Is Wellesley's Underwear-Clad Statue Too Scary for Free Speech?
While the students of some universities fight their administrators to protect the right to free speech, the pupils of Wellesley College in Massachusetts are taking a contrary approach to sticking it to the man. In response to a recently unveiled piece of art that portrays a nearly-naked individual, some students of the all-female liberal-arts college want to censor it because certain interpretations may lead to mental and emotional distress.
On Wednesday, along a main thoroughfare the university installed "Sleepwalker," a hyper-realistic sculpture of a man stumbling in his underwear. In a press release from the school's Davis Museum, one art historian explains, "Art has the ability to invite the kinds of conversation that are not easily available anywhere else but in the art world. Sleepwalker can even do some of the work in sparking the kinds of dialogue that we want to have on campus."
Although the artwork would not likely be legally considered indecent, let alone obscene, student Zoe Magid is less interested in talking about it and more interested in removing it. She believes that, "while it may appear humorous, or thought provoking to some," such qualities are invalidated by others' readings of it. Magid asserts that the inanimate object is "a source of apprehension, fear, and triggering thoughts regarding sexual assault for some members of our campus community." So, she started a petition demanding the university stick Sleepwalker inside the museum, away from the public eye. 722 people, about one-third the school's student population, have signed.
Alumna Magdalena Zebracka put her John Hancock on the petition because she believes the sculpture is mentally oppressing the women. "What does this statue do if not remind us of the fact of male privilege every single time we pass it, every single time we think about it, every single time we are forced to acknowledge its presence," she asks.
Zoe Kraus, another student, voiced a similar sentiment, assuring that she is not "pro-censorship," but wants the sculpture, as well as the entire exhibit, to be removed in favor of the work of an artist who isn't a "well-established, middle-aged white man."
Amanda Marcotte of Slate points out that, "notably, no self-identified rape survivors piped in to say that the statue reminded them of their own experiences, but that didn't hold back the tide of speculation that it might traumatize them."
Charlotte Alter of Time criticizes the students for advocating "Soviet-level censorship" and "a weirdly puritan strain of liberalism." She touches on the dangers of censorship and a culture that has "the expectation that once offended – or, in most cases, once a hypothetical offensiveness has been identified – the world must immediately act to make the 'bad thing' disappear.

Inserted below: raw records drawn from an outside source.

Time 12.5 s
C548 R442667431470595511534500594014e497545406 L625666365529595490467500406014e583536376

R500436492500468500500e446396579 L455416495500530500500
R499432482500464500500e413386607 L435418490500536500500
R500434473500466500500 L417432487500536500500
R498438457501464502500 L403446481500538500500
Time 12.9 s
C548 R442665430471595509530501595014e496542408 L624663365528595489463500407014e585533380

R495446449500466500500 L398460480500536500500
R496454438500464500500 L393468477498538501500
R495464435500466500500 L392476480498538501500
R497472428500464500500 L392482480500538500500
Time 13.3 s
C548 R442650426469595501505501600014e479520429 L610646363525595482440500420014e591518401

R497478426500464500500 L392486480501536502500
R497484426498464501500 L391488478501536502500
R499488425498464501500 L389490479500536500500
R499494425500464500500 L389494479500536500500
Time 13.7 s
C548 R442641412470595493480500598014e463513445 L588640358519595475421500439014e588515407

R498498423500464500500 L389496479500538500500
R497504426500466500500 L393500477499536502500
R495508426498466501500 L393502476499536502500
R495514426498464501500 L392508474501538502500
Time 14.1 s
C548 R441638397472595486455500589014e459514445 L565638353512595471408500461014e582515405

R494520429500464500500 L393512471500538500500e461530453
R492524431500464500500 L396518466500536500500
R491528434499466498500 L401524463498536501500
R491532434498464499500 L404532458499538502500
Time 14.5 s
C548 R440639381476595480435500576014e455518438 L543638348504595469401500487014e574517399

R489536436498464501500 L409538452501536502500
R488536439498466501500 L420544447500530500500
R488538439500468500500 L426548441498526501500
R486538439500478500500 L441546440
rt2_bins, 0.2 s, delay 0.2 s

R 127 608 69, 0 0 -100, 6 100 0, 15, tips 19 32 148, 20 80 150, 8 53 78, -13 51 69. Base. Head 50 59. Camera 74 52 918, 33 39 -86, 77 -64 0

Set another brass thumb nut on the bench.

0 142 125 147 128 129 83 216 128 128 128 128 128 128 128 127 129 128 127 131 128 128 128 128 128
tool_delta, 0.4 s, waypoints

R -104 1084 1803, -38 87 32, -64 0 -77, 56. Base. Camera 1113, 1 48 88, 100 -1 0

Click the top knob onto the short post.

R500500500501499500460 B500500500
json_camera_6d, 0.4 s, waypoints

There's something spoiled about our knee-jerk reaction to abolish anything that could be considered even remotely insensitive."
Although Wellesley doesn't have a stellar record on promoting free speech, the administration will let Sleepwalker remain. Davis Museum Director Lisa Fischman responded to the petition, offering a different interpretation, and defending the installation. "He appears vulnerable and unaware against the snowy backdrop of the space around him… He is profoundly passive. He is inert, as sculpture," she writes.
Tony Matelli, the artist, was shocked by the negative response and says he hoped the students would feel empathy for the vulnerability of man being portrayed.